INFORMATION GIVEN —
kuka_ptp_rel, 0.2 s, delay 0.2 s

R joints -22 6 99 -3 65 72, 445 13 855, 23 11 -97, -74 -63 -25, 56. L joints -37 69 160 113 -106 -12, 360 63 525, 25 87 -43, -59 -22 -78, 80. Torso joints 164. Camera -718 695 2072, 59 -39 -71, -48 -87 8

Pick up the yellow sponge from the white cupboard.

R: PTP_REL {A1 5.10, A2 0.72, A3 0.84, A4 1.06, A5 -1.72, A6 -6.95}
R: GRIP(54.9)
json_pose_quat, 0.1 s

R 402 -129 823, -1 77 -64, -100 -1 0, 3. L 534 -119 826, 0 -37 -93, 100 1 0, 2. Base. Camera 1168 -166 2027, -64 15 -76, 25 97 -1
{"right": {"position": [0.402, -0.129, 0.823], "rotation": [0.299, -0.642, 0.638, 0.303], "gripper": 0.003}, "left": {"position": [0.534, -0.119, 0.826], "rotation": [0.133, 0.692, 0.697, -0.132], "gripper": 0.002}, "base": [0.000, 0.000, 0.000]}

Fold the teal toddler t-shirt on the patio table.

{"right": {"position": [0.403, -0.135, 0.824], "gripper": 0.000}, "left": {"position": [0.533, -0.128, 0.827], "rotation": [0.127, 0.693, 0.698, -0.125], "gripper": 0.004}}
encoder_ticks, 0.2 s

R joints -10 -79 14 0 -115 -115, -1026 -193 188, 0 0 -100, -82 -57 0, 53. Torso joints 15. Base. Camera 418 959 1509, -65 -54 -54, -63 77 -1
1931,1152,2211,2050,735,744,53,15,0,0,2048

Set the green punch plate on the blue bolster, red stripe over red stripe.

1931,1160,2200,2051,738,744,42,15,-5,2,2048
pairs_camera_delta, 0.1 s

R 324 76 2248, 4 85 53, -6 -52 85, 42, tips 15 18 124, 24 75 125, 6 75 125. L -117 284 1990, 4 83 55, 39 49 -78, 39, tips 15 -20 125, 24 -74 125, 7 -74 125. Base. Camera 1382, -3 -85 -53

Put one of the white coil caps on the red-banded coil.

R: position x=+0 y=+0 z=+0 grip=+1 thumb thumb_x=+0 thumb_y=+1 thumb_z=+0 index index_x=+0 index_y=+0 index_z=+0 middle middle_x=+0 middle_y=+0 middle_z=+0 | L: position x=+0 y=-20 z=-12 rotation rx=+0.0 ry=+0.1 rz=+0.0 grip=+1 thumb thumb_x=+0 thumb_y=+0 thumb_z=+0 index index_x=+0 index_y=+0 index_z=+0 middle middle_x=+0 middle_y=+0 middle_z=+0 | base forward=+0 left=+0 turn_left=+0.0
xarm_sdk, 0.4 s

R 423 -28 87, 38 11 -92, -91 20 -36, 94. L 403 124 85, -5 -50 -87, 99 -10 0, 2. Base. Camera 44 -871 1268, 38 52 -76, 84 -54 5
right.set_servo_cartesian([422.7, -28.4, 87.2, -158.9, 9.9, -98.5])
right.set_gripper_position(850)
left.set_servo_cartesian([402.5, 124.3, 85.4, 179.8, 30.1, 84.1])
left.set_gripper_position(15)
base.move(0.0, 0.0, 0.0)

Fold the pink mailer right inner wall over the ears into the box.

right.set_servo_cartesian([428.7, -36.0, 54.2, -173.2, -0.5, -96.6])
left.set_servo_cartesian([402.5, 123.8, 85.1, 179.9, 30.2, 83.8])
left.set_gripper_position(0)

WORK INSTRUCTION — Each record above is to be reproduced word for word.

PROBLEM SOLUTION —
kuka_ptp_rel, 0.2 s, delay 0.2 s

R joints -22 6 99 -3 65 72, 445 13 855, 23 11 -97, -74 -63 -25, 56. L joints -37 69 160 113 -106 -12, 360 63 525, 25 87 -43, -59 -22 -78, 80. Torso joints 164. Camera -718 695 2072, 59 -39 -71, -48 -87 8

Pick up the yellow sponge from the white cupboard.

R: PTP_REL {A1 5.10, A2 0.72, A3 0.84, A4 1.06, A5 -1.72, A6 -6.95}
R: GRIP(54.9)
json_pose_quat, 0.1 s

R 402 -129 823, -1 77 -64, -100 -1 0, 3. L 534 -119 826, 0 -37 -93, 100 1 0, 2. Base. Camera 1168 -166 2027, -64 15 -76, 25 97 -1
{"right": {"position": [0.402, -0.129, 0.823], "rotation": [0.299, -0.642, 0.638, 0.303], "gripper": 0.003}, "left": {"position": [0.534, -0.119, 0.826], "rotation": [0.133, 0.692, 0.697, -0.132], "gripper": 0.002}, "base": [0.000, 0.000, 0.000]}

Fold the teal toddler t-shirt on the patio table.

{"right": {"position": [0.403, -0.135, 0.824], "gripper": 0.000}, "left": {"position": [0.533, -0.128, 0.827], "rotation": [0.127, 0.693, 0.698, -0.125], "gripper": 0.004}}
encoder_ticks, 0.2 s

R joints -10 -79 14 0 -115 -115, -1026 -193 188, 0 0 -100, -82 -57 0, 53. Torso joints 15. Base. Camera 418 959 1509, -65 -54 -54, -63 77 -1
1931,1152,2211,2050,735,744,53,15,0,0,2048

Set the green punch plate on the blue bolster, red stripe over red stripe.

1931,1160,2200,2051,738,744,42,15,-5,2,2048
pairs_camera_delta, 0.1 s

R 324 76 2248, 4 85 53, -6 -52 85, 42, tips 15 18 124, 24 75 125, 6 75 125. L -117 284 1990, 4 83 55, 39 49 -78, 39, tips 15 -20 125, 24 -74 125, 7 -74 125. Base. Camera 1382, -3 -85 -53

Put one of the white coil caps on the red-banded coil.

R: position x=+0 y=+0 z=+0 grip=+1 thumb thumb_x=+0 thumb_y=+1 thumb_z=+0 index index_x=+0 index_y=+0 index_z=+0 middle middle_x=+0 middle_y=+0 middle_z=+0 | L: position x=+0 y=-20 z=-12 rotation rx=+0.0 ry=+0.1 rz=+0.0 grip=+1 thumb thumb_x=+0 thumb_y=+0 thumb_z=+0 index index_x=+0 index_y=+0 index_z=+0 middle middle_x=+0 middle_y=+0 middle_z=+0 | base forward=+0 left=+0 turn_left=+0.0
xarm_sdk, 0.4 s

R 423 -28 87, 38 11 -92, -91 20 -36, 94. L 403 124 85, -5 -50 -87, 99 -10 0, 2. Base. Camera 44 -871 1268, 38 52 -76, 84 -54 5
right.set_servo_cartesian([422.7, -28.4, 87.2, -158.9, 9.9, -98.5])
right.set_gripper_position(850)
left.set_servo_cartesian([402.5, 124.3, 85.4, 179.8, 30.1, 84.1])
left.set_gripper_position(15)
base.move(0.0, 0.0, 0.0)

Fold the pink mailer right inner wall over the ears into the box.

right.set_servo_cartesian([428.7, -36.0, 54.2, -173.2, -0.5, -96.6])
left.set_servo_cartesian([402.5, 123.8, 85.1, 179.9, 30.2, 83.8])
left.set_gripper_position(0)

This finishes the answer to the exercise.